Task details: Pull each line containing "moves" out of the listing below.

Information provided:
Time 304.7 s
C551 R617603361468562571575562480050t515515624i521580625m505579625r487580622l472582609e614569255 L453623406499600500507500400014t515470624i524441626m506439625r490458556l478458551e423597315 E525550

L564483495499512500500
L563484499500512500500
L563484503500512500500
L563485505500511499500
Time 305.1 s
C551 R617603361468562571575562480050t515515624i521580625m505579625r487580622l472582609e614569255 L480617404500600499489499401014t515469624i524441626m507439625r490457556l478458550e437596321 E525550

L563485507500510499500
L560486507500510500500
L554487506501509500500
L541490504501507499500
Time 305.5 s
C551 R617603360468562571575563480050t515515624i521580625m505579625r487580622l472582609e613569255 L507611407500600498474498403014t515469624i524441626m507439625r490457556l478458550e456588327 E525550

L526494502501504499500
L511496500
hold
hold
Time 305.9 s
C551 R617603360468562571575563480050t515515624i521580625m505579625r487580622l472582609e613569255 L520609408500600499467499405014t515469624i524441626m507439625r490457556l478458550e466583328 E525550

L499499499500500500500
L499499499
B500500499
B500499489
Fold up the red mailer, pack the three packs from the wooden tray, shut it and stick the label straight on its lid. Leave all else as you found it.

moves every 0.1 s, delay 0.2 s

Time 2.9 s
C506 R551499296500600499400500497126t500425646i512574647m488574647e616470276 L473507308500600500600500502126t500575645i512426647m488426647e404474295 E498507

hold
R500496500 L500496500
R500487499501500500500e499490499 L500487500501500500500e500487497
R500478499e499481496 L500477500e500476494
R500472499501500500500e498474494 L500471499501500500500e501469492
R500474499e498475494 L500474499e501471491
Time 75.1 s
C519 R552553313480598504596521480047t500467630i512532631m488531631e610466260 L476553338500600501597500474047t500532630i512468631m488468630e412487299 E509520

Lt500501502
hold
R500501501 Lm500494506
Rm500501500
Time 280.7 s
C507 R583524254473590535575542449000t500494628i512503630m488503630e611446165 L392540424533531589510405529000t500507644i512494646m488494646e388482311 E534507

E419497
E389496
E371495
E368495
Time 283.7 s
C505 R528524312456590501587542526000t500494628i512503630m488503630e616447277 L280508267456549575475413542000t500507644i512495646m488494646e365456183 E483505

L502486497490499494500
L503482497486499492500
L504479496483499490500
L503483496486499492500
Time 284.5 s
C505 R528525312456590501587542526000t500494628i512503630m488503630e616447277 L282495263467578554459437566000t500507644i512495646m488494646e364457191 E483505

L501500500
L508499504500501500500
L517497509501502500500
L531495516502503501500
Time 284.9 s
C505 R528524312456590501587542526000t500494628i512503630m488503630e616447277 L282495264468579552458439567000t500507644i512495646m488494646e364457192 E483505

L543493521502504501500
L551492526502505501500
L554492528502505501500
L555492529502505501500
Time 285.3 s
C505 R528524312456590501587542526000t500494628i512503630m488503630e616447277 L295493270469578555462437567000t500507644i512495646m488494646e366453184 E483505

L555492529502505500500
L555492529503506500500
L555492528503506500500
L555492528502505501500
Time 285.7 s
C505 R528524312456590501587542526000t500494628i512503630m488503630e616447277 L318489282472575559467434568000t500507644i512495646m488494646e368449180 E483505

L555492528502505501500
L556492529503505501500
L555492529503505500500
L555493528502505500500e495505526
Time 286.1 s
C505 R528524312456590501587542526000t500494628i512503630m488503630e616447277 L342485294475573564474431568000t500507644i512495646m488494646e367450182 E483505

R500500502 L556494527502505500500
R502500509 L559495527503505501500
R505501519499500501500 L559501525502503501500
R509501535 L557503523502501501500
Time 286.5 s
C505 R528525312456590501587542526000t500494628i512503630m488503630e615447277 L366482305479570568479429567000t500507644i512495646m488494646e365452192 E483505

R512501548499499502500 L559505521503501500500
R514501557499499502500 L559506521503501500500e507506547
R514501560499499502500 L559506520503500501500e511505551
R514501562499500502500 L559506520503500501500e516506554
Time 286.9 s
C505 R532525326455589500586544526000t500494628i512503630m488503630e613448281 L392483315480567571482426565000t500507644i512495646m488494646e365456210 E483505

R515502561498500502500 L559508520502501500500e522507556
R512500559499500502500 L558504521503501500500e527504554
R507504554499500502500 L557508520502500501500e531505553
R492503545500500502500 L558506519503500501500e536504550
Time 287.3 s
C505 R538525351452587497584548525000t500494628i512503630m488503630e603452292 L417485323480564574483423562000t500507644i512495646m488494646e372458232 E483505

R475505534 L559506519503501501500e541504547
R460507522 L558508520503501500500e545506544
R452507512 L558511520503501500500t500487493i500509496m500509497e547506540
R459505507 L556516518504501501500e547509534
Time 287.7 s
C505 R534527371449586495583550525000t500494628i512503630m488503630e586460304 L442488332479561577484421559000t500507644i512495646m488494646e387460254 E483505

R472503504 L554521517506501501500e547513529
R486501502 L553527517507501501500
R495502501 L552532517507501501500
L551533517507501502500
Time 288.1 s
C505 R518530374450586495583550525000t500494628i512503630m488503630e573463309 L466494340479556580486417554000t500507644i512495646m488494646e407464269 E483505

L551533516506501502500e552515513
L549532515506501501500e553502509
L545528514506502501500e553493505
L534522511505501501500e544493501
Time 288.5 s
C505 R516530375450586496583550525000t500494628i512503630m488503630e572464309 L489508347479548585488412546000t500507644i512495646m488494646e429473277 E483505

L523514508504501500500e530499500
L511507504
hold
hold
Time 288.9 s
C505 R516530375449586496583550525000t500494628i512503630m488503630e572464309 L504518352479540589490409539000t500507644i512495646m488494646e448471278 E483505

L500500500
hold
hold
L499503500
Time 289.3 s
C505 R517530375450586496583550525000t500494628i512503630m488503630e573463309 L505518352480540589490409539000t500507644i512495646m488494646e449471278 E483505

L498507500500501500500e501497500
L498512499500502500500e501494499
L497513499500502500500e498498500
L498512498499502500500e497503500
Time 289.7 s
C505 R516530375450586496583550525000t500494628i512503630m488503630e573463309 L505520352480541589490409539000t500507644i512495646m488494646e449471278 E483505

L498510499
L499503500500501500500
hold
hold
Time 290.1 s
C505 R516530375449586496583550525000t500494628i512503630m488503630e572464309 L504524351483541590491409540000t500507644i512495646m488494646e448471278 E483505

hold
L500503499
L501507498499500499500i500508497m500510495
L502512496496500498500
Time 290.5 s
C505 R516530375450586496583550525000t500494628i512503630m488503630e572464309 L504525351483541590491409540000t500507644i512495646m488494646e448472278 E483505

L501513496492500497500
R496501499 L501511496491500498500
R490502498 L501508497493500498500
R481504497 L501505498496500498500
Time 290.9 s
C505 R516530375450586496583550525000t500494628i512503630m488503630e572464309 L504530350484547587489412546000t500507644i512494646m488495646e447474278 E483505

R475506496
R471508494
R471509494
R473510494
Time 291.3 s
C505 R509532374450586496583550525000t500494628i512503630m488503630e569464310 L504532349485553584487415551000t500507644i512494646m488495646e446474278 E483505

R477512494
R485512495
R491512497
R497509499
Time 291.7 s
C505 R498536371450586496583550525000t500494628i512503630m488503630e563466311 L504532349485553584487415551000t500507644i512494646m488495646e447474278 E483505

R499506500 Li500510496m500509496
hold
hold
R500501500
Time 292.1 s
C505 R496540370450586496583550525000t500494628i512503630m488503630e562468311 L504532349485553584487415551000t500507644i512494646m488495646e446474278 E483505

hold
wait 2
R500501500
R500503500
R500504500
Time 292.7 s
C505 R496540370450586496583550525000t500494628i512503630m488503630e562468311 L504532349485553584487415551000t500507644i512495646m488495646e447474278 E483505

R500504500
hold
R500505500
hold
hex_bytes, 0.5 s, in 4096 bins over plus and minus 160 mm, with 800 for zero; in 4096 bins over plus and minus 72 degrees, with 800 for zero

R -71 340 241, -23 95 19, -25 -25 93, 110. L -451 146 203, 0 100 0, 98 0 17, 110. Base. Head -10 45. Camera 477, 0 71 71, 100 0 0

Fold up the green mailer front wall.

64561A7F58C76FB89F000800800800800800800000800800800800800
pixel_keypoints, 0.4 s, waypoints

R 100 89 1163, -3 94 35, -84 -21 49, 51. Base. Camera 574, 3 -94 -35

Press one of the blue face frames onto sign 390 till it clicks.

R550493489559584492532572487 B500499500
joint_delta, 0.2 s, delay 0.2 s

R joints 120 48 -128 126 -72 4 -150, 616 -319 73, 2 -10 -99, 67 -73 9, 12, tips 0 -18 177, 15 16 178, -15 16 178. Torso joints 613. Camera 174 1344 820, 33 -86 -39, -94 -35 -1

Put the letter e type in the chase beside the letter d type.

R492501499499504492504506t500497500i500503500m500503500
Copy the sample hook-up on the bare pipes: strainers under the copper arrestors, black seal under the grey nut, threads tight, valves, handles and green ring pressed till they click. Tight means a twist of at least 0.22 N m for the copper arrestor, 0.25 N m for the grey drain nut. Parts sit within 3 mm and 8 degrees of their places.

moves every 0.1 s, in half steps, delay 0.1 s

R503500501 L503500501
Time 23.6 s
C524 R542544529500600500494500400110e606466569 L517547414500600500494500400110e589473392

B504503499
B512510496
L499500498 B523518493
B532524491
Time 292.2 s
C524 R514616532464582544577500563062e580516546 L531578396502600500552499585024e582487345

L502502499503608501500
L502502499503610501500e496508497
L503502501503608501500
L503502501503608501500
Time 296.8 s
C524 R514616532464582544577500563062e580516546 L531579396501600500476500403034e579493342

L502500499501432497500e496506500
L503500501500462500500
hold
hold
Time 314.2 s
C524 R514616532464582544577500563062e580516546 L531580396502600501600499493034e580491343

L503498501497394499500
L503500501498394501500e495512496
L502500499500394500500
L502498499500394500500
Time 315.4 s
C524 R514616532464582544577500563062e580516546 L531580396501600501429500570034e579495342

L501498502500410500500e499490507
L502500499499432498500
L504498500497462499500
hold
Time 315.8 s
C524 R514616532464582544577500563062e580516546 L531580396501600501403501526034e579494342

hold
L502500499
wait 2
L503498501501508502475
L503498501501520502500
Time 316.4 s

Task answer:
moves every 0.1 s, delay 0.2 s
moves every 0.1 s, in half steps, delay 0.1 s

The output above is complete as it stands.